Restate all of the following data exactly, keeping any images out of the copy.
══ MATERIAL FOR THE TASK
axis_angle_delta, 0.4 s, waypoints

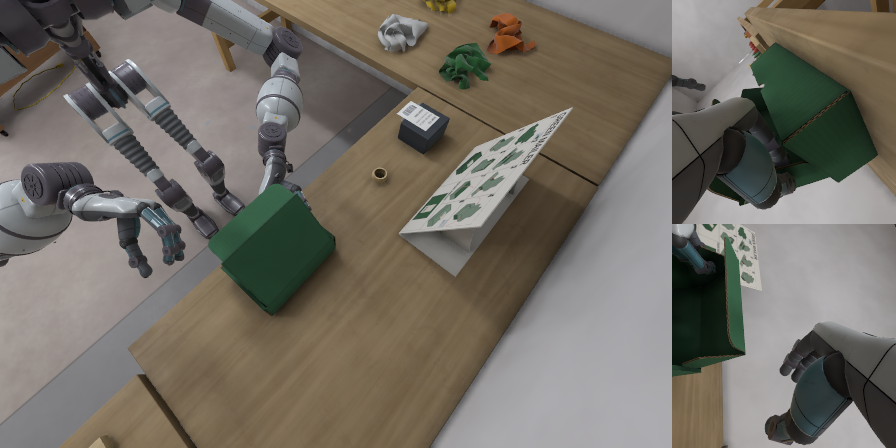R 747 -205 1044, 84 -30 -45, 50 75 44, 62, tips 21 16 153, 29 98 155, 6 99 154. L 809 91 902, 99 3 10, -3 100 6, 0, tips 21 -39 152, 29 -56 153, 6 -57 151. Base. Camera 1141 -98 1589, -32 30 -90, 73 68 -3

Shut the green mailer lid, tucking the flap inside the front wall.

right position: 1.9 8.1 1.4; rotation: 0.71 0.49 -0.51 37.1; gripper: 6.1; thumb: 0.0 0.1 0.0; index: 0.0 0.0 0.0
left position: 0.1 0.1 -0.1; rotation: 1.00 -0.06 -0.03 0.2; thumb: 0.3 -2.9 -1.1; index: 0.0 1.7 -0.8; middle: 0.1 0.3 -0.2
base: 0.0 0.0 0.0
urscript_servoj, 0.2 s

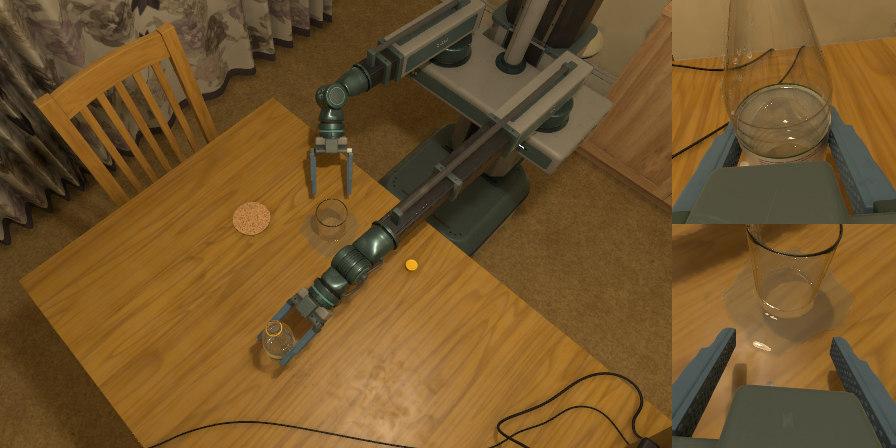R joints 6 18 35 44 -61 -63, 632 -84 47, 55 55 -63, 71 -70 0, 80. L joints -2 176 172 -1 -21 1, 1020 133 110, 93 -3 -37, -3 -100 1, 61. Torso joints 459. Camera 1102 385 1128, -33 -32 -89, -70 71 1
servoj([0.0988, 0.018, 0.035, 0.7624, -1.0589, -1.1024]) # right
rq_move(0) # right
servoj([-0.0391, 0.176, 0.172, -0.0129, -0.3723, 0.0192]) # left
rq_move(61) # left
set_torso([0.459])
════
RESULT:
axis_angle_delta, 0.4 s, waypoints

R 747 -205 1044, 84 -30 -45, 50 75 44, 62, tips 21 16 153, 29 98 155, 6 99 154. L 809 91 902, 99 3 10, -3 100 6, 0, tips 21 -39 152, 29 -56 153, 6 -57 151. Base. Camera 1141 -98 1589, -32 30 -90, 73 68 -3

Shut the green mailer lid, tucking the flap inside the front wall.

right position: 1.9 8.1 1.4; rotation: 0.71 0.49 -0.51 37.1; gripper: 6.1; thumb: 0.0 0.1 0.0; index: 0.0 0.0 0.0
left position: 0.1 0.1 -0.1; rotation: 1.00 -0.06 -0.03 0.2; thumb: 0.3 -2.9 -1.1; index: 0.0 1.7 -0.8; middle: 0.1 0.3 -0.2
base: 0.0 0.0 0.0
urscript_servoj, 0.2 s

R joints 6 18 35 44 -61 -63, 632 -84 47, 55 55 -63, 71 -70 0, 80. L joints -2 176 172 -1 -21 1, 1020 133 110, 93 -3 -37, -3 -100 1, 61. Torso joints 459. Camera 1102 385 1128, -33 -32 -89, -70 71 1
servoj([0.0988, 0.018, 0.035, 0.7624, -1.0589, -1.1024]) # right
rq_move(0) # right
servoj([-0.0391, 0.176, 0.172, -0.0129, -0.3723, 0.0192]) # left
rq_move(61) # left
set_torso([0.459])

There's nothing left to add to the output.